ENEM 2016 - 2ª Aplicação - Caminhos para combater o racismo no Brasil
Enviada em 15/09/2020
Uma pesquisa realizada pela revista Veja, em agosto de 2020, revelou que apenas 61% dos brasileiros consideram que o Brasil seja, de fato, um país racista. É um dado surpreendente. Ainda que a maioria da população tenha consciência do impacto da discriminação racial na atualidade, cerca de 40% negam haver racismo no país. Desse modo, conclui-se que os caminhos para enfrentar o preconceito começam, em primeiro lugar, pelo devido reconhecimento da sua existência e, em segundo, por medidas de valor prático, que atuem na realidade, a exemplo das políticas de cotas raciais.
Antes de qualquer coisa, deve-se identificar o racismo estrutural como um problema contemporâneo e combate-lo. Nessa linha, torna-se fundamental confrontar a equivocada tese de que a Lei Áurea igualou brancos e negros quando promulgada em 1888, pois os resquícios da escravidão, expressos no darwinismo social e em eventos históricos — como a Revolta da Chibata —, trataram de conservar as diferenças raciais na sociedade brasileira ao longo das décadas. Prova disso, é a própria Câmara dos Deputados, que teoricamente deveria representar a heterogeneidade do povo brasileiro e, no entanto, é formada majoritariamente por parlamentares brancos (mais de 90% do total).
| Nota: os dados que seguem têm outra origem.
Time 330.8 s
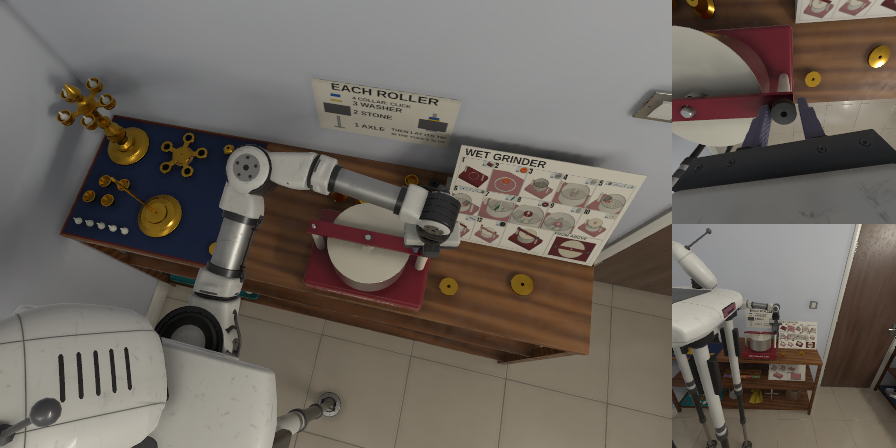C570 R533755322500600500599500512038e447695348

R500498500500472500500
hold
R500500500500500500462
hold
Portanto, o racismo é um problema indubitavelmente atual e deve ser reconhecido como tal.
Ademais, há de se considerar as cotas em universidades como uma importante forma de enfrentamento à discriminação. Embora haja certa polêmica acerca do tema, estas políticas públicas são, de uma forma ou de outra, importantes ferramentas do Estado para diminuir as diferenças socioeconômicas acumuladas no decorrer da história. Além disso, não há que falar em baixo rendimento destes alunos ou coisa do tipo, haja vista que, como noticiou a Folha de São Paulo em 2017, os alunos cotistas demonstraram ter resultados semelhantes aos demais alunos nas provas avaliativas do Enade, entre 2004 e 2016, o que derruba, pois, o mito de que eles não seriam capazes de acompanhar os demais.
Dessa maneira, entende-se que o enfrentamento ao racismo requer a ampliação das cotas, mas, sobretudo, o aprofundamento do conhecimento acerca das raízes históricas do Brasil. Sendo assim, o Ministério da Educação deve, por meio dos recursos da União, criar projetos que incentivem debates periódicos nas escolas públicas e privadas a respeito do assunto, visando abordar temas como a importância da cultura africana e indígena para a constituição do povo brasileiro e a presença da discriminação nas redes sociais, por exemplo. Desta forma, o conhecimento histórico tornar-se-á um importante e efetivo elemento de combate ao preconceito, mitigando, então, a problemática.